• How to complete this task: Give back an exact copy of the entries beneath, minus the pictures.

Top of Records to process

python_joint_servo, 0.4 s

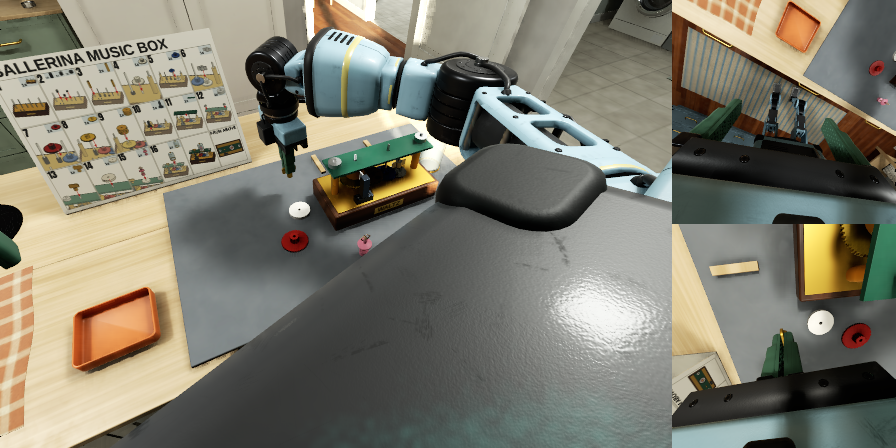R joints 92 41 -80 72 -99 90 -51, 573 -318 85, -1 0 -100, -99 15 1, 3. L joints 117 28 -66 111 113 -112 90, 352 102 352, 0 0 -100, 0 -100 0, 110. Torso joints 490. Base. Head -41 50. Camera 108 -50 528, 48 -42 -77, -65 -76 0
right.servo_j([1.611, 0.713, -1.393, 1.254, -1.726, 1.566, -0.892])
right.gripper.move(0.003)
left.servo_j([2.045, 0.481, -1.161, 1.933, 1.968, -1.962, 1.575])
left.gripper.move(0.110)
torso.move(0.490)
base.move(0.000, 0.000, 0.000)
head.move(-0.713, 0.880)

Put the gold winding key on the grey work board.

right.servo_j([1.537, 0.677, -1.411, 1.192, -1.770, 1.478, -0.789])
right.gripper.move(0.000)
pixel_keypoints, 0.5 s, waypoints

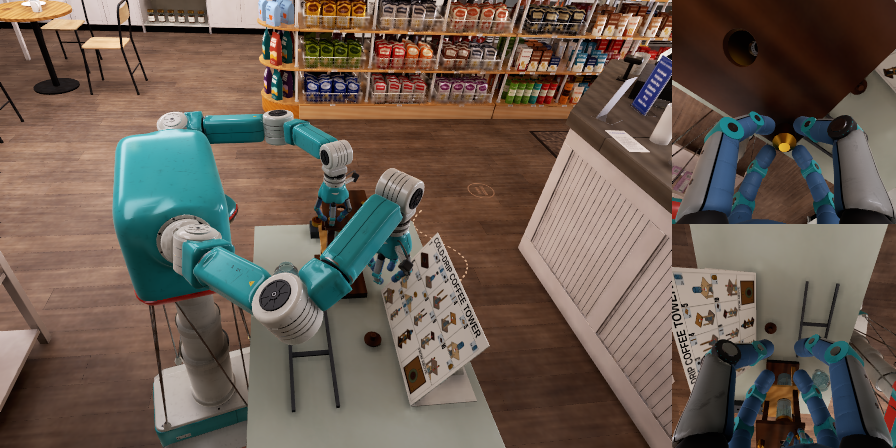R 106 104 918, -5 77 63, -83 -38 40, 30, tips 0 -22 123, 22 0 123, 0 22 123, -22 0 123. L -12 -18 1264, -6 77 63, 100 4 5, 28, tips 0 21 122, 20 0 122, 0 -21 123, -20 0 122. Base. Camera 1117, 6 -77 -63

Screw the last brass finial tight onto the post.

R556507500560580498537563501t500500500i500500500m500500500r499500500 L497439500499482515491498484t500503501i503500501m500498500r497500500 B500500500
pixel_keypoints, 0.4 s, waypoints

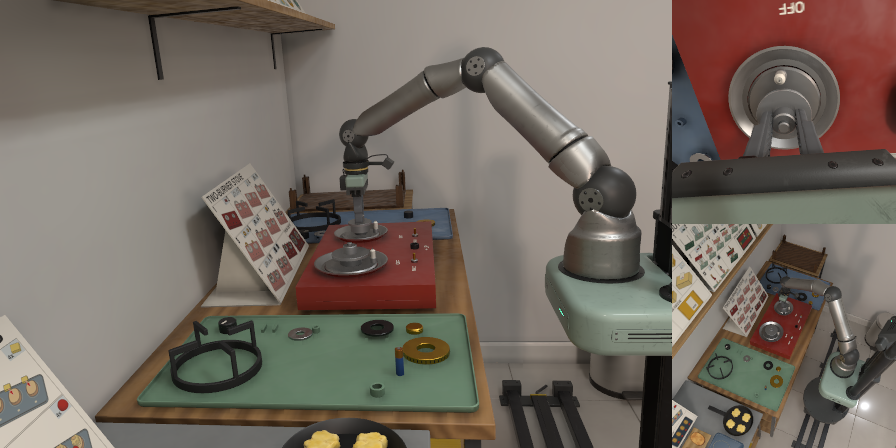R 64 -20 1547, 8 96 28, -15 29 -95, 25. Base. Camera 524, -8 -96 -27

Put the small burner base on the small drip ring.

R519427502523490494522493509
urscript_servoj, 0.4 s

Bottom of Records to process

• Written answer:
python_joint_servo, 0.4 s

R joints 92 41 -80 72 -99 90 -51, 573 -318 85, -1 0 -100, -99 15 1, 3. L joints 117 28 -66 111 113 -112 90, 352 102 352, 0 0 -100, 0 -100 0, 110. Torso joints 490. Base. Head -41 50. Camera 108 -50 528, 48 -42 -77, -65 -76 0
right.servo_j([1.611, 0.713, -1.393, 1.254, -1.726, 1.566, -0.892])
right.gripper.move(0.003)
left.servo_j([2.045, 0.481, -1.161, 1.933, 1.968, -1.962, 1.575])
left.gripper.move(0.110)
torso.move(0.490)
base.move(0.000, 0.000, 0.000)
head.move(-0.713, 0.880)

Put the gold winding key on the grey work board.

right.servo_j([1.537, 0.677, -1.411, 1.192, -1.770, 1.478, -0.789])
right.gripper.move(0.000)
pixel_keypoints, 0.5 s, waypoints

R 106 104 918, -5 77 63, -83 -38 40, 30, tips 0 -22 123, 22 0 123, 0 22 123, -22 0 123. L -12 -18 1264, -6 77 63, 100 4 5, 28, tips 0 21 122, 20 0 122, 0 -21 123, -20 0 122. Base. Camera 1117, 6 -77 -63

Screw the last brass finial tight onto the post.

R556507500560580498537563501t500500500i500500500m500500500r499500500 L497439500499482515491498484t500503501i503500501m500498500r497500500 B500500500
pixel_keypoints, 0.4 s, waypoints

R 64 -20 1547, 8 96 28, -15 29 -95, 25. Base. Camera 524, -8 -96 -27

Put the small burner base on the small drip ring.

R519427502523490494522493509
urscript_servoj, 0.4 s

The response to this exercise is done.